Scenario
After an unexpected server shutdown during peak hours, PostgreSQL takes 45 minutes to complete crash recovery and accept connections. During this time, the application is completely down. The PostgreSQL log shows recovery replaying 8 hours of WAL (max_wal_size = 8GB with heavy write load). The DBA realizes that max_wal_size = 8GB means up to 8 GB of WAL can be in-flight between checkpoints — and all of it must be replayed on crash.
How to Identify
Conditions:
- Long PostgreSQL startup time after crash
- PostgreSQL log shows
LOG: redo in progress at X, current LSN Y for a long time
max_wal_size is very large (more WAL between checkpoints = more to replay)
checkpoint_timeout is very long (infrequent checkpoints = more WAL to replay)
- Recovery is replaying from the last checkpoint, which is far in the past
Analysis Steps
-- Check checkpoint configuration
SHOW max_wal_size;
SHOW checkpoint_timeout;
SHOW checkpoint_completion_target;
-- Check pg_stat_bgwriter for checkpoint frequency
SELECT
checkpoints_timed,
checkpoints_req,
round(checkpoint_write_time / 1000.0 /
NULLIF(checkpoints_timed + checkpoints_req, 0), 1) AS avg_write_sec,
now() - stats_reset AS stats_age
FROM pg_stat_bgwriter;
-- Estimate WAL generated between checkpoints (WAL replay time on crash):
-- WAL replay speed ≈ 500 MB/s on modern hardware
-- 8 GB WAL / 500 MB/s = ~16 seconds (actual may be slower due to random I/O)

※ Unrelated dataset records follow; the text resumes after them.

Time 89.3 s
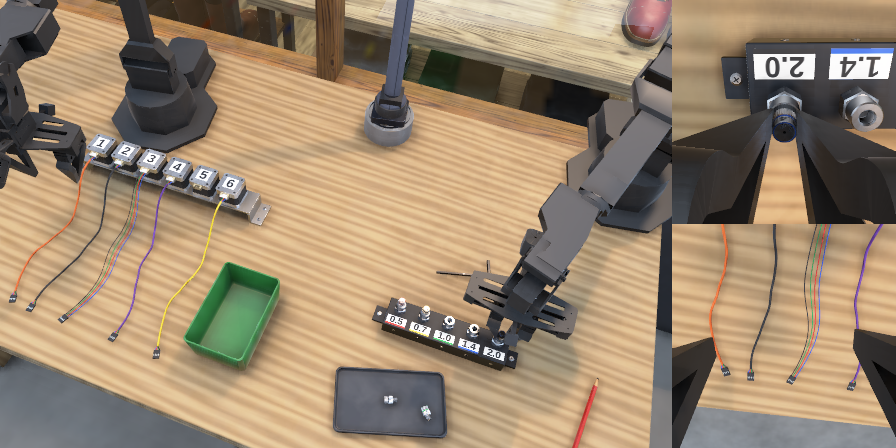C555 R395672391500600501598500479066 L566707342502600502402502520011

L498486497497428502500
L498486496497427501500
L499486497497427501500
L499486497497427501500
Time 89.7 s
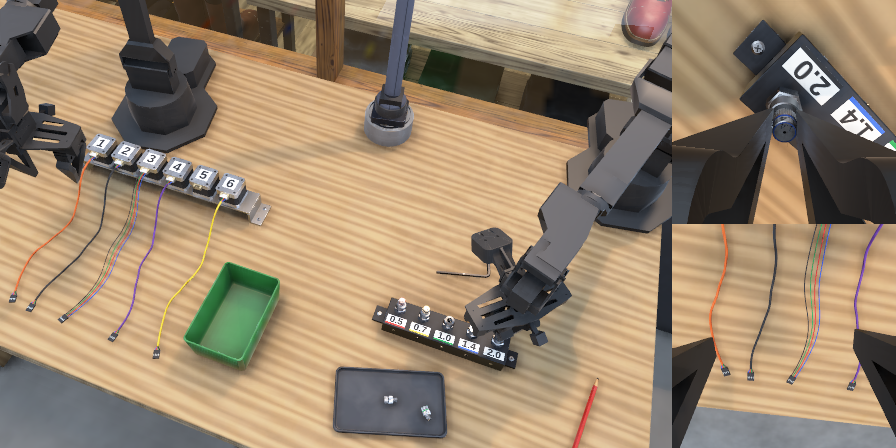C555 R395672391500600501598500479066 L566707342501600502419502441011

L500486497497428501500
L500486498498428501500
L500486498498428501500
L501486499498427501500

-- Check when last checkpoint happened:
SELECT checkpoint_lsn, checkpoint_time FROM pg_control_checkpoint();
-- If this is old (many minutes ago): recovery will be long
-- Check WAL generation rate to estimate checkpoint interval:
SELECT pg_size_pretty(pg_wal_lsn_diff(pg_current_wal_lsn(), checkpoint_lsn)) AS wal_since_checkpoint
FROM pg_control_checkpoint();
Pitfalls
- Larger
max_wal_size = fewer checkpoints = more WAL to replay after a crash. This is the fundamental tradeoff: checkpoint overhead vs crash recovery time.
- Reducing
max_wal_size too aggressively increases checkpoint I/O frequency (see P050). Balance both.
checkpoint_timeout is a maximum interval — checkpoints happen MORE frequently if max_wal_size is consumed before the timeout expires.
- Moving to SSDs dramatically speeds up crash recovery — random I/O during replay is the bottleneck.
- WAL replay speed is bounded by the target storage’s random write IOPS.
Resolution Approach
Reduce max_wal_size to limit the recovery window (e.g., 1-2 GB for ≤ 5 minute recovery). Balance with checkpoint I/O overhead by adjusting checkpoint_completion_target. Move pg_wal to fast SSD if WAL replay speed is the bottleneck.